Albano Martins*

Albano Martins*

1. No dia 1 de Setembro deste ano, escrevia eu nestas colunas “(…) Agora, grande desvio vai ser o da previsão do PIB de Macau para 2017 feita pelo FMI, que tem vindo a andar na onda, umas vezes na crista e outras na cava, passando de 0,7 para 0,2 e depois 2,8 e finalmente para 2,5 por cento!

Ou da Moody’s que aponta um PIB de 2,5 por cento, mas negativo!”
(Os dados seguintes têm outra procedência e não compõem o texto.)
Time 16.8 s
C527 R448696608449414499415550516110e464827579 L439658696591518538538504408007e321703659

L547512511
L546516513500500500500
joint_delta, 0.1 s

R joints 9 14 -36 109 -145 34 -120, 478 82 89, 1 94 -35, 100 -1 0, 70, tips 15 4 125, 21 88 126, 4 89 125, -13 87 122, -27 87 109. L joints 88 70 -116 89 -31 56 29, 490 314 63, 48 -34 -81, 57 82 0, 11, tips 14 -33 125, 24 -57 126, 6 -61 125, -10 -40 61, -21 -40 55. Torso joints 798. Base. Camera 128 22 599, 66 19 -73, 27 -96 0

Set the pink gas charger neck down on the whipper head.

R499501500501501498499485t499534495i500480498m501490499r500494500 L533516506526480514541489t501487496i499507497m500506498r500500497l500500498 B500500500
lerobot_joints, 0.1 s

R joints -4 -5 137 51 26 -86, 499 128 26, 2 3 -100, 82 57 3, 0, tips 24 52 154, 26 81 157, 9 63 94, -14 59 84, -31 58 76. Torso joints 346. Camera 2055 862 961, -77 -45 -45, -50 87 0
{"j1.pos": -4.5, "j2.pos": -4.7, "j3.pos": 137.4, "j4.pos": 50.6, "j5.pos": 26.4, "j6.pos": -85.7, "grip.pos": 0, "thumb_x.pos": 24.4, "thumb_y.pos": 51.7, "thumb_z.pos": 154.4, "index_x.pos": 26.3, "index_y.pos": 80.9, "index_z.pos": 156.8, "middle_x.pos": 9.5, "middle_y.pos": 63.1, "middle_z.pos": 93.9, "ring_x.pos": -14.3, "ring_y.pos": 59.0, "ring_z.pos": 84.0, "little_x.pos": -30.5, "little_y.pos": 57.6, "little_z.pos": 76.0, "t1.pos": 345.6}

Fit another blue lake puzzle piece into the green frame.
Mais tarde voltei a escrever sobre isto afirmando que “(…) em Dezembro do ano passado dizia ainda nestas páginas que era expectável uma quebra substancial da formação bruta de capital fixo (FBCF), que é, como se sabe, a maior componente do Investimento!

Dados da Estatística apontam para um crescimento nos três trimestres deste ano de 9,3 por cento em termos reais, com a formação bruta a cair, em termos reais também, 2,23 por cento, mas essa queda vai acelerar-se em finais deste ano, sendo que a FBCF poderá provavelmente sofrer uma queda a dois dígitos no final de 2017.

Ora, se isso acontecer é muito provável que o crescimento da economia não atinja os dois dígitos, apesar do aumento continuado das receitas do jogo, ficando abaixo mesmo do crescimento operado até ao terceiro trimestre!

Por outro lado, o deflator está a ser menos “simpático” para a economia, puxando-a para baixo!

O crescimento real do PIB de Macau poderá, assim, rondar os 8,1 por cento em 2017! (…)”

Acredito hoje que, apesar do crescimento das receitas do jogo ter sido de 19,05 por cento em 2017, não estarei muito longe da verdade.

Assim, dificilmente no final do ano o nosso PIB real poderá atingir os dois dígitos, dada a quebra substancial da FBCF.

Portanto, as previsões mais recentes do FMI (salvo erro de Outubro) de que o PIB de Macau iria crescer 13,4 por cento em 2017, fazem-me lembrar de novo as desastradas previsões efectuadas no passado.

Primeiro muito por baixo e agora bastante acima!

Estaremos cá para ver quem fica mais perto, esperando apenas que não haja uma qualquer mão invisível a produzir um belíssimo deflator que faça inchar o nosso PIB!

Para 2018 o PIB vai, na minha modesta opinião, encolher necessariamente mais, ao contrário do que alguma gente diz, primeiro porque tenho dúvidas sobre o andamento da receita dos casinos, acreditando que não será tão forte como a do ano passado (ou seja, pode crescer mas o crescimento será menor), e porque a FBCF se vai estampar por aí abaixo.

 

2. Relativamente à inflação, claro que as previsões do FMI serão de novo desastradas ao referirem 2 por cento em 2017. Com os dados recentes de Novembro (1,18 por cento) ela não irá ultrapassar os 1,2 por cento, mas se quisermos ser mais precisos, inclino-me hoje para 1,2(3) por cento e se errar será apenas numa centésima, acredito, que ontem fui de novo à bruxa que o Ortet me ensinou a usar em períodos difíceis!

 

3. Finalmente um comentário sobre a entrada, embora não definitiva, de Macau na lista negra da União Europeia.

Afirmei no mês passado, quando entrevistado, que essa decisão ia sobretudo complicar a vida comercial das empresas de Macau. Pois, informações que me chegaram há dias confirmam os meus receios. Bancos europeus começam a recusar transferências para Macau e um deles mesmo quer encerrar contas de empresas que têm negócio centrado em Macau!

Mexam-se, senão um dia destes nem os particulares podem transferir as suas poupanças para bancos na Europa, nomeadamente Portugal.

E aí, o caso vai pintar muito mais negro!

 

* Economista. Escreve neste espaço às sextas-feiras.